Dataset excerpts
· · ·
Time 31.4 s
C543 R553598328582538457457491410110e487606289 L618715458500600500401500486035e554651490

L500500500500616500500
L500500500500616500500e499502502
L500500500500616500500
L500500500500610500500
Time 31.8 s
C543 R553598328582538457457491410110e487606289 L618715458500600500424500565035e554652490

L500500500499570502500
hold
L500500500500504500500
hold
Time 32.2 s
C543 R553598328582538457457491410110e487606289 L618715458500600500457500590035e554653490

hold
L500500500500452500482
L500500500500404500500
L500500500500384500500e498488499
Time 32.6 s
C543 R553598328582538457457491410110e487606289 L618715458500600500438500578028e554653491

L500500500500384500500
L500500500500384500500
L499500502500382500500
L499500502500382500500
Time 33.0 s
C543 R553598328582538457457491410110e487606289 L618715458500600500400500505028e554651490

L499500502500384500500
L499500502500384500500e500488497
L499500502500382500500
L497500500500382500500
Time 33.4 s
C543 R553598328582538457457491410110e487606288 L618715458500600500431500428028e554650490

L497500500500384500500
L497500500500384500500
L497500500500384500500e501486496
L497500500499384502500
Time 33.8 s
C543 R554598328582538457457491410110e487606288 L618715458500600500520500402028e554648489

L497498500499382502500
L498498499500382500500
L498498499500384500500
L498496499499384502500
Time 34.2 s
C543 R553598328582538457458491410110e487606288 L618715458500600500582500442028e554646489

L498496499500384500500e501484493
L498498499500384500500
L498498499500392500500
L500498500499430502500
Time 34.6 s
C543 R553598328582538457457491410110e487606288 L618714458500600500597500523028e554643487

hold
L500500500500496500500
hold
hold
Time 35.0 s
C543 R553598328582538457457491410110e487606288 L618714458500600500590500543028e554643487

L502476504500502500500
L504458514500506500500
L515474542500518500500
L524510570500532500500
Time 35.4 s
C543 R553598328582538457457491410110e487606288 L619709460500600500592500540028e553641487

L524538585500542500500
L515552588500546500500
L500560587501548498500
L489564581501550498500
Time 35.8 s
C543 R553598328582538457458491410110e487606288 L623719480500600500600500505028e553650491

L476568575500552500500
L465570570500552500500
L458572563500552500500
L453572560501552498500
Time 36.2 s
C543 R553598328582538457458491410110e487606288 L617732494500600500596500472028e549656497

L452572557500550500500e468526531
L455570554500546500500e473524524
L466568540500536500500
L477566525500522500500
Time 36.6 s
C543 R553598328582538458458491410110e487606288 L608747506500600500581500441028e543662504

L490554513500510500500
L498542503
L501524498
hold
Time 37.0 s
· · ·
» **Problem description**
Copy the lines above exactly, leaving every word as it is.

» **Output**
Time 31.4 s
C543 R553598328582538457457491410110e487606289 L618715458500600500401500486035e554651490

L500500500500616500500
L500500500500616500500e499502502
L500500500500616500500
L500500500500610500500
Time 31.8 s
C543 R553598328582538457457491410110e487606289 L618715458500600500424500565035e554652490

L500500500499570502500
hold
L500500500500504500500
hold
Time 32.2 s
C543 R553598328582538457457491410110e487606289 L618715458500600500457500590035e554653490

hold
L500500500500452500482
L500500500500404500500
L500500500500384500500e498488499
Time 32.6 s
C543 R553598328582538457457491410110e487606289 L618715458500600500438500578028e554653491

L500500500500384500500
L500500500500384500500
L499500502500382500500
L499500502500382500500
Time 33.0 s
C543 R553598328582538457457491410110e487606289 L618715458500600500400500505028e554651490

L499500502500384500500
L499500502500384500500e500488497
L499500502500382500500
L497500500500382500500
Time 33.4 s
C543 R553598328582538457457491410110e487606288 L618715458500600500431500428028e554650490

L497500500500384500500
L497500500500384500500
L497500500500384500500e501486496
L497500500499384502500
Time 33.8 s
C543 R554598328582538457457491410110e487606288 L618715458500600500520500402028e554648489

L497498500499382502500
L498498499500382500500
L498498499500384500500
L498496499499384502500
Time 34.2 s
C543 R553598328582538457458491410110e487606288 L618715458500600500582500442028e554646489

L498496499500384500500e501484493
L498498499500384500500
L498498499500392500500
L500498500499430502500
Time 34.6 s
C543 R553598328582538457457491410110e487606288 L618714458500600500597500523028e554643487

hold
L500500500500496500500
hold
hold
Time 35.0 s
C543 R553598328582538457457491410110e487606288 L618714458500600500590500543028e554643487

L502476504500502500500
L504458514500506500500
L515474542500518500500
L524510570500532500500
Time 35.4 s
C543 R553598328582538457457491410110e487606288 L619709460500600500592500540028e553641487

L524538585500542500500
L515552588500546500500
L500560587501548498500
L489564581501550498500
Time 35.8 s
C543 R553598328582538457458491410110e487606288 L623719480500600500600500505028e553650491

L476568575500552500500
L465570570500552500500
L458572563500552500500
L453572560501552498500
Time 36.2 s
C543 R553598328582538457458491410110e487606288 L617732494500600500596500472028e549656497

L452572557500550500500e468526531
L455570554500546500500e473524524
L466568540500536500500
L477566525500522500500
Time 36.6 s
C543 R553598328582538458458491410110e487606288 L608747506500600500581500441028e543662504

L490554513500510500500
L498542503
L501524498
hold
Time 37.0 s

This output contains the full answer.